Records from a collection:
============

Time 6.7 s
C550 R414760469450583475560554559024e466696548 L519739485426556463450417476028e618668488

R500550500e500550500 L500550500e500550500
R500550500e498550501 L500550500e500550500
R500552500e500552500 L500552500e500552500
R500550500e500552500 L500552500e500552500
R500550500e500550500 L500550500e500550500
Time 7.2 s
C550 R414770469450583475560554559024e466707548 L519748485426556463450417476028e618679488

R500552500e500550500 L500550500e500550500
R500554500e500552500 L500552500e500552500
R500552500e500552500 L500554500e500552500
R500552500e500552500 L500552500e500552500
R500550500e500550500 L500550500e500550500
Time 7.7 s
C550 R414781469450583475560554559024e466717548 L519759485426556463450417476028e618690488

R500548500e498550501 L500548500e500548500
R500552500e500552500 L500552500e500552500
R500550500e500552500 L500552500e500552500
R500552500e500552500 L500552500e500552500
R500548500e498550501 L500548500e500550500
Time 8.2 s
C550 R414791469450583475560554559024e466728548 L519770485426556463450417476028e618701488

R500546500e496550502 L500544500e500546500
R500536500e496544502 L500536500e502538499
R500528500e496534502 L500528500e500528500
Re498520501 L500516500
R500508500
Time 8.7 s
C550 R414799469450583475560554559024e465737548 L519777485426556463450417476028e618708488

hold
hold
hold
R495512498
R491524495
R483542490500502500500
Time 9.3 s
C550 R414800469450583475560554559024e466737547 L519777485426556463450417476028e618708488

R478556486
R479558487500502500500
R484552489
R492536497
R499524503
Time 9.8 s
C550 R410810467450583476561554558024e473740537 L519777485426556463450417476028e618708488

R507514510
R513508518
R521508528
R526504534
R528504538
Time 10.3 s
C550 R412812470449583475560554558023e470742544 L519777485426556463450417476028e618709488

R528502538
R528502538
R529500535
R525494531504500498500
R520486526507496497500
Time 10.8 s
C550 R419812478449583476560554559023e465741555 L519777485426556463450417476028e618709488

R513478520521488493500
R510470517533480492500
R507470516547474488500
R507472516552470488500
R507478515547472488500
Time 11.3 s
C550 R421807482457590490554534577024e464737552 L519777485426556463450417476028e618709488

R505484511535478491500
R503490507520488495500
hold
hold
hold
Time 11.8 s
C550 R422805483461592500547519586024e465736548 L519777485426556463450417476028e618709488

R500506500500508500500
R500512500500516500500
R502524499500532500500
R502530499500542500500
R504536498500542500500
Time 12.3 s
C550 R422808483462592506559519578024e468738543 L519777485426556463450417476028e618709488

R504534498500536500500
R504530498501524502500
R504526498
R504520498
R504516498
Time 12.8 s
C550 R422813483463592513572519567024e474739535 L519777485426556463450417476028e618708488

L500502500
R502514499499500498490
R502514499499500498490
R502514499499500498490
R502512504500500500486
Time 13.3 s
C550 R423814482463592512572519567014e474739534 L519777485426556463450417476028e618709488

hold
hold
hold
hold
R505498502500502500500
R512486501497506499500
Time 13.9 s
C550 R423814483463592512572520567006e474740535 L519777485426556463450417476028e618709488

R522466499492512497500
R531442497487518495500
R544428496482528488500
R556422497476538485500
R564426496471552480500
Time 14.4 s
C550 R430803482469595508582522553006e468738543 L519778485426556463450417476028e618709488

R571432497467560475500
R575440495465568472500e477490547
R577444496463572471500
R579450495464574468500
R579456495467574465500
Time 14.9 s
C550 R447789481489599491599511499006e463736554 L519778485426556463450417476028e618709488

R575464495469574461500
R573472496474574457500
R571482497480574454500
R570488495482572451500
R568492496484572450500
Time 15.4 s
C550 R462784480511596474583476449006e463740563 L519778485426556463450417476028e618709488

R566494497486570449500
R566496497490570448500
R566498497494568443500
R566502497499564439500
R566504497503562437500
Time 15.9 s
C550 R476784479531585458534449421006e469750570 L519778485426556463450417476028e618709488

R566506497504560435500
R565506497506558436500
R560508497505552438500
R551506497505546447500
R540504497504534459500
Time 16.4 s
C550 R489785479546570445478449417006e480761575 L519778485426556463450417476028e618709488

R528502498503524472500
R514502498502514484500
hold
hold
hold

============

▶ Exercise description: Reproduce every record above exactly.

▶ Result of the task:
Time 6.7 s
C550 R414760469450583475560554559024e466696548 L519739485426556463450417476028e618668488

R500550500e500550500 L500550500e500550500
R500550500e498550501 L500550500e500550500
R500552500e500552500 L500552500e500552500
R500550500e500552500 L500552500e500552500
R500550500e500550500 L500550500e500550500
Time 7.2 s
C550 R414770469450583475560554559024e466707548 L519748485426556463450417476028e618679488

R500552500e500550500 L500550500e500550500
R500554500e500552500 L500552500e500552500
R500552500e500552500 L500554500e500552500
R500552500e500552500 L500552500e500552500
R500550500e500550500 L500550500e500550500
Time 7.7 s
C550 R414781469450583475560554559024e466717548 L519759485426556463450417476028e618690488

R500548500e498550501 L500548500e500548500
R500552500e500552500 L500552500e500552500
R500550500e500552500 L500552500e500552500
R500552500e500552500 L500552500e500552500
R500548500e498550501 L500548500e500550500
Time 8.2 s
C550 R414791469450583475560554559024e466728548 L519770485426556463450417476028e618701488

R500546500e496550502 L500544500e500546500
R500536500e496544502 L500536500e502538499
R500528500e496534502 L500528500e500528500
Re498520501 L500516500
R500508500
Time 8.7 s
C550 R414799469450583475560554559024e465737548 L519777485426556463450417476028e618708488

hold
hold
hold
R495512498
R491524495
R483542490500502500500
Time 9.3 s
C550 R414800469450583475560554559024e466737547 L519777485426556463450417476028e618708488

R478556486
R479558487500502500500
R484552489
R492536497
R499524503
Time 9.8 s
C550 R410810467450583476561554558024e473740537 L519777485426556463450417476028e618708488

R507514510
R513508518
R521508528
R526504534
R528504538
Time 10.3 s
C550 R412812470449583475560554558023e470742544 L519777485426556463450417476028e618709488

R528502538
R528502538
R529500535
R525494531504500498500
R520486526507496497500
Time 10.8 s
C550 R419812478449583476560554559023e465741555 L519777485426556463450417476028e618709488

R513478520521488493500
R510470517533480492500
R507470516547474488500
R507472516552470488500
R507478515547472488500
Time 11.3 s
C550 R421807482457590490554534577024e464737552 L519777485426556463450417476028e618709488

R505484511535478491500
R503490507520488495500
hold
hold
hold
Time 11.8 s
C550 R422805483461592500547519586024e465736548 L519777485426556463450417476028e618709488

R500506500500508500500
R500512500500516500500
R502524499500532500500
R502530499500542500500
R504536498500542500500
Time 12.3 s
C550 R422808483462592506559519578024e468738543 L519777485426556463450417476028e618709488

R504534498500536500500
R504530498501524502500
R504526498
R504520498
R504516498
Time 12.8 s
C550 R422813483463592513572519567024e474739535 L519777485426556463450417476028e618708488

L500502500
R502514499499500498490
R502514499499500498490
R502514499499500498490
R502512504500500500486
Time 13.3 s
C550 R423814482463592512572519567014e474739534 L519777485426556463450417476028e618709488

hold
hold
hold
hold
R505498502500502500500
R512486501497506499500
Time 13.9 s
C550 R423814483463592512572520567006e474740535 L519777485426556463450417476028e618709488

R522466499492512497500
R531442497487518495500
R544428496482528488500
R556422497476538485500
R564426496471552480500
Time 14.4 s
C550 R430803482469595508582522553006e468738543 L519778485426556463450417476028e618709488

R571432497467560475500
R575440495465568472500e477490547
R577444496463572471500
R579450495464574468500
R579456495467574465500
Time 14.9 s
C550 R447789481489599491599511499006e463736554 L519778485426556463450417476028e618709488

R575464495469574461500
R573472496474574457500
R571482497480574454500
R570488495482572451500
R568492496484572450500
Time 15.4 s
C550 R462784480511596474583476449006e463740563 L519778485426556463450417476028e618709488

R566494497486570449500
R566496497490570448500
R566498497494568443500
R566502497499564439500
R566504497503562437500
Time 15.9 s
C550 R476784479531585458534449421006e469750570 L519778485426556463450417476028e618709488

R566506497504560435500
R565506497506558436500
R560508497505552438500
R551506497505546447500
R540504497504534459500
Time 16.4 s
C550 R489785479546570445478449417006e480761575 L519778485426556463450417476028e618709488

R528502498503524472500
R514502498502514484500
hold
hold
hold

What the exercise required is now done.